Cosmos helps founders work through these options by matching your activity to the right jurisdiction and licence type, then coordinating the incorporation through licensed local partners. The platform does not replace legal or tax advice, but it removes the operational guesswork from the process.
Frequently asked questions
What is the difference between a branch and a subsidiary?
A branch is your existing company registered to operate in a foreign country. It has no separate legal identity. A subsidiary is a new, locally incorporated company owned by the parent through shares. The subsidiary is its own legal person, with its own liabilities, tax obligations, and governance.
Which is better for tax?
It depends on your facts, but a subsidiary generally offers more tax planning flexibility. You control when profits are distributed to the parent, and the subsidiary is taxed as a local resident company. A branch's profits are attributed to the parent immediately. Speak to a qualified cross-border tax adviser before deciding: the right answer varies by home country, host country, and treaty network.
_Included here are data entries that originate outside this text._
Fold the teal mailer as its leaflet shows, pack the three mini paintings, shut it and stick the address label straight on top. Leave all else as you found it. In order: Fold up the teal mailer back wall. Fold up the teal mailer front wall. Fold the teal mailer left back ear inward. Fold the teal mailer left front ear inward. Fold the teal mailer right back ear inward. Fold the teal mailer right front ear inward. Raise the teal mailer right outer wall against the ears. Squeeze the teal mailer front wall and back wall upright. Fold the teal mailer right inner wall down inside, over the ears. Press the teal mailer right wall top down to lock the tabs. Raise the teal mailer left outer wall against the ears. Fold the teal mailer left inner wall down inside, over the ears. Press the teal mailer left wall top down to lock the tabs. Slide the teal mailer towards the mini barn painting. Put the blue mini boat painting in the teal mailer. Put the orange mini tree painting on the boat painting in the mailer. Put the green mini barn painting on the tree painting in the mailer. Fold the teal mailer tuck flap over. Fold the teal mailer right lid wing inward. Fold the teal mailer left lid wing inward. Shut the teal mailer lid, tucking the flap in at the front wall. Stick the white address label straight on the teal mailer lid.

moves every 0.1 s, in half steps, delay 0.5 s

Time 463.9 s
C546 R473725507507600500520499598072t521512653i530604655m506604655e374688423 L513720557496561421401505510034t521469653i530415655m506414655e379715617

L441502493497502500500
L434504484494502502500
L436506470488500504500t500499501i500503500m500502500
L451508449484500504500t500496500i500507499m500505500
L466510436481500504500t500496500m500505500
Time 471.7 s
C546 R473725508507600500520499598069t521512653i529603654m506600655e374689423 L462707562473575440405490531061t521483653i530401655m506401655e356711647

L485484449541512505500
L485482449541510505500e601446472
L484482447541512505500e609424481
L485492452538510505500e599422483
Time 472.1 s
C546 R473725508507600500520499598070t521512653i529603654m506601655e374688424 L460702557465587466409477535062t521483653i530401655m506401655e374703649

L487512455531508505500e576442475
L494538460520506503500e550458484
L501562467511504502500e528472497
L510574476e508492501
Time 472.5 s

Does a branch create a permanent establishment?
Yes. A branch is, by definition, a fixed place of business through which the parent operates. It creates a permanent establishment in the host country, giving that country the right to tax the profits attributable to the branch.
Which should an SME choose for the UAE?
Most SMEs are better served by a mainland or free zone subsidiary. The liability ring-fence, local credibility, and cleaner long-term structure outweigh the marginally higher setup cost. A branch makes sense only if your presence is genuinely temporary or your industry requires it. If you are unsure, Cosmos can help you map the options and connect you with licensed advisers who can give advice specific to your situation.
This is general information, not tax or legal advice. Confirm your position with a qualified adviser before acting.